Sunrise

Albert Schweitzer, Reverence for Life

Peter H. Samsom, Minister, The First Unitarian Church of San Diego, California

Some years ago a number of distinguished scholars and men of letters were asked to name those whom they considered to be the all-round geniuses of world history. The consensus settled upon three names: Leonardo da Vinci, Goethe, and Albert Schweitzer. The first two are likely to be received without surprise or question by literate people. But who is this Albert Schweitzer?

Until fairly recently, Schweitzer's audience has not been large, but it has been undergoing a rapid expansion of late. Several biographies of him have appeared in the past few years, together with both popular and scholarly books about his work and anthologies of his writings. Ironically, the people closest to him, the natives of Africa, will never read a word of these works.

To a world deeply immersed in power politics, memories of war and fearful talk of more war, torn by group hatreds, suspicious of the exact pigmentation of a man's mind, the life and thoughts of Albert Schweitzer come with a steadying, healing word that helps to reestablish confidence in the human spirit and the life of reason — confidence in the deep resources of human nature as exemplified by this man and his boundless expectations of humanity — and faith in a way of life and an attitude toward mankind which he has been quietly practising in an obscure corner of the world while the men of force and fear have been shouting that this vision is an impractical dream, not for this world. It is significant and thought-provoking that this steadying word should come today, not from one of the world's leading statesmen, nor from the head of any of the world's salvation schemes, not from a topflight philosopher in one of our great universities, nor even from a columnist whose thought steers the outlook of millions of readers.
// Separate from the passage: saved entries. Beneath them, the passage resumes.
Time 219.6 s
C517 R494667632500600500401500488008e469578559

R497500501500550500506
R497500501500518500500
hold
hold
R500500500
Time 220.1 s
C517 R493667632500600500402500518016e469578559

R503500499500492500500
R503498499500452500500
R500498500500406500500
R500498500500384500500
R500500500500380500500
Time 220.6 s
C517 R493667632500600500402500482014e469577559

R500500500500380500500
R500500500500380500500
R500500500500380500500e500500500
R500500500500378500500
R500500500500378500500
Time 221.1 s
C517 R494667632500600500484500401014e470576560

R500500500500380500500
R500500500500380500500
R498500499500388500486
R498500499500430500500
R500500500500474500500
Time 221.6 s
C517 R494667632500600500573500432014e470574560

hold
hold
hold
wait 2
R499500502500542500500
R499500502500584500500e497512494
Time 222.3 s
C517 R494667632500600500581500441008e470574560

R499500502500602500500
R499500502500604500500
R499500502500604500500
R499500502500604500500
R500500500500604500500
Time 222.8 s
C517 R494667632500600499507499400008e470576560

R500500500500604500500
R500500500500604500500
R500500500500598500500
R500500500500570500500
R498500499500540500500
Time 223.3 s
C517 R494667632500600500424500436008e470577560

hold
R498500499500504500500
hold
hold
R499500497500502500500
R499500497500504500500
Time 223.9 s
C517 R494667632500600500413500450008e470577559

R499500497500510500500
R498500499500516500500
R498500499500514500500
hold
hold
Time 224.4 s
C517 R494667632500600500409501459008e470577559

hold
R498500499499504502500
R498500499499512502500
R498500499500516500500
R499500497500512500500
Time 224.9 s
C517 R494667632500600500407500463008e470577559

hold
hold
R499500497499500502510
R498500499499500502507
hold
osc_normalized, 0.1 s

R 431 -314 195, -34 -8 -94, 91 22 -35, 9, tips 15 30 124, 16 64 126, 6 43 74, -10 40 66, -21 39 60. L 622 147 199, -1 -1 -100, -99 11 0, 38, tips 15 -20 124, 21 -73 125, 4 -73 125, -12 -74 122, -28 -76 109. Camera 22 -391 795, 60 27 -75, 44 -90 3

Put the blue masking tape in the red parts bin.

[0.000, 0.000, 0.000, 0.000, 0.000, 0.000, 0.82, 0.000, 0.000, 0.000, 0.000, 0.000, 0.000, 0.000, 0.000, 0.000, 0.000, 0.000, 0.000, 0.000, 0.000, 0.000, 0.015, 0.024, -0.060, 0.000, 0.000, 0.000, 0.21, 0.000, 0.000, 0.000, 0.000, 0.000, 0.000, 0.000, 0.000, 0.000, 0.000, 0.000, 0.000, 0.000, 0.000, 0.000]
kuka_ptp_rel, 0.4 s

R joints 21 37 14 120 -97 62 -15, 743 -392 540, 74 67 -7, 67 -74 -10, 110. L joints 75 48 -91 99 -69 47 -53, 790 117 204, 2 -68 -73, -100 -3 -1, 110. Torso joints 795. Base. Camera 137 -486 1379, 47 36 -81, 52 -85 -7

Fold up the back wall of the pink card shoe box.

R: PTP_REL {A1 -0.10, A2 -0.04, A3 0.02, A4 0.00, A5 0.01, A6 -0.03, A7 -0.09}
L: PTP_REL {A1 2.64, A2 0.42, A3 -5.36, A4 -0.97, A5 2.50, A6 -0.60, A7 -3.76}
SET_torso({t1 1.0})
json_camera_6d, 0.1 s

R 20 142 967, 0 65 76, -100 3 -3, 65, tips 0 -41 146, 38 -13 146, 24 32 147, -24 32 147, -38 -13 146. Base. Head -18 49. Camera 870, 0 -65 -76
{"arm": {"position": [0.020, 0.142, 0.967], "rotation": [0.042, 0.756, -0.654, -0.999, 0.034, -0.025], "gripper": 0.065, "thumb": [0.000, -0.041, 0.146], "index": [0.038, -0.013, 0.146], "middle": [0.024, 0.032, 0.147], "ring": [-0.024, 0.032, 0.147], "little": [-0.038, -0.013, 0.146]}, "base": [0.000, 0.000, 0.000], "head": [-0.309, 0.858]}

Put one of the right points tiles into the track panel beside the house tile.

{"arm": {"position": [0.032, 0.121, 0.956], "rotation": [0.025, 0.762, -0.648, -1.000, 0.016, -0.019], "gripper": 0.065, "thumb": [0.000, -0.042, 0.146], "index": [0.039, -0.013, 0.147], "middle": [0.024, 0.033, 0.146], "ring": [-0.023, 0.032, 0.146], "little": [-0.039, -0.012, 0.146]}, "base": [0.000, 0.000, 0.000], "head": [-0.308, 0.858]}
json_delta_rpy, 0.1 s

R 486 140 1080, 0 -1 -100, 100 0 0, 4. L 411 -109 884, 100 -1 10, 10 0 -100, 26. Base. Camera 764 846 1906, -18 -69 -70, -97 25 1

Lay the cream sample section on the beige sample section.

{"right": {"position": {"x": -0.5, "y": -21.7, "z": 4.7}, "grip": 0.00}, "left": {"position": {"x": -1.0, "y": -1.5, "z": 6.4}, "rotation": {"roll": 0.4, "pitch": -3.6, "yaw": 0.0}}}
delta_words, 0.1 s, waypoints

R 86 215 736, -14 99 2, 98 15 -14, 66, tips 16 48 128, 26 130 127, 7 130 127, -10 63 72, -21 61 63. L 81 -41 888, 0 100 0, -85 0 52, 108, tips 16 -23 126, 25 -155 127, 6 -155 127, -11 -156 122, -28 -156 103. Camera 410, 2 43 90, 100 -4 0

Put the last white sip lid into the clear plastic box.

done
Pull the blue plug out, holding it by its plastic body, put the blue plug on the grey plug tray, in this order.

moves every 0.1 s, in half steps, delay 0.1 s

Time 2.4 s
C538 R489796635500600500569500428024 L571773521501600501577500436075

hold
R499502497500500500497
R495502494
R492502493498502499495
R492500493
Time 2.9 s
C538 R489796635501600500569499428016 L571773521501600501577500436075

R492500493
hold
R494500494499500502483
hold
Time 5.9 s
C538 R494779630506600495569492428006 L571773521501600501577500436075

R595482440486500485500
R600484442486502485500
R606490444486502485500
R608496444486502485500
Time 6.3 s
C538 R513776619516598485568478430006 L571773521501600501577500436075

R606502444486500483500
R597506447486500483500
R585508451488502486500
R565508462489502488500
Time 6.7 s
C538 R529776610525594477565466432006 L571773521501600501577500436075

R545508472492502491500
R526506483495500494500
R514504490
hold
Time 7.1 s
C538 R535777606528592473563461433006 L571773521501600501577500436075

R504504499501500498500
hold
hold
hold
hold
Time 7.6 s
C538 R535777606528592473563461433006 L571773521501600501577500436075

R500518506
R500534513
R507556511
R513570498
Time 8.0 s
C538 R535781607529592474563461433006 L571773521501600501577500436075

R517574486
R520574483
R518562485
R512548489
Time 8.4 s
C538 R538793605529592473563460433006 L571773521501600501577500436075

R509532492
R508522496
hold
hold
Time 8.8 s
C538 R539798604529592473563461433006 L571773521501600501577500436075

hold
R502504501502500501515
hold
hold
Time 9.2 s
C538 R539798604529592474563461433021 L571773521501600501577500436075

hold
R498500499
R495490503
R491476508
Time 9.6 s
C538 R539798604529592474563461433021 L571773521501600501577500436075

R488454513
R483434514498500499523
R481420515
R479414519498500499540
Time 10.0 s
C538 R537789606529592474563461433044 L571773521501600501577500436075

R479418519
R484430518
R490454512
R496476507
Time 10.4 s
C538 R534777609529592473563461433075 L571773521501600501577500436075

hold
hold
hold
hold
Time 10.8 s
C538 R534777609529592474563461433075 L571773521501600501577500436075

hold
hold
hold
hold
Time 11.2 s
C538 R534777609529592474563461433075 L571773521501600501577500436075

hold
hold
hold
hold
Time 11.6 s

No, this quiet word comes from an almost unknown man doing an unheralded job in a forsaken spot far from the highways of civilization. It is perhaps symbolic that the man being hailed today as one of our great world citizens lives in a settlement on the Ogowe River in French Equatorial Africa, where he runs a little hospital, and writes often through the night on a study of our civilization and where it is going. This is a most humble setting for the magnitude of the greatness that is being attributed to Schweitzer. What manner of man is this?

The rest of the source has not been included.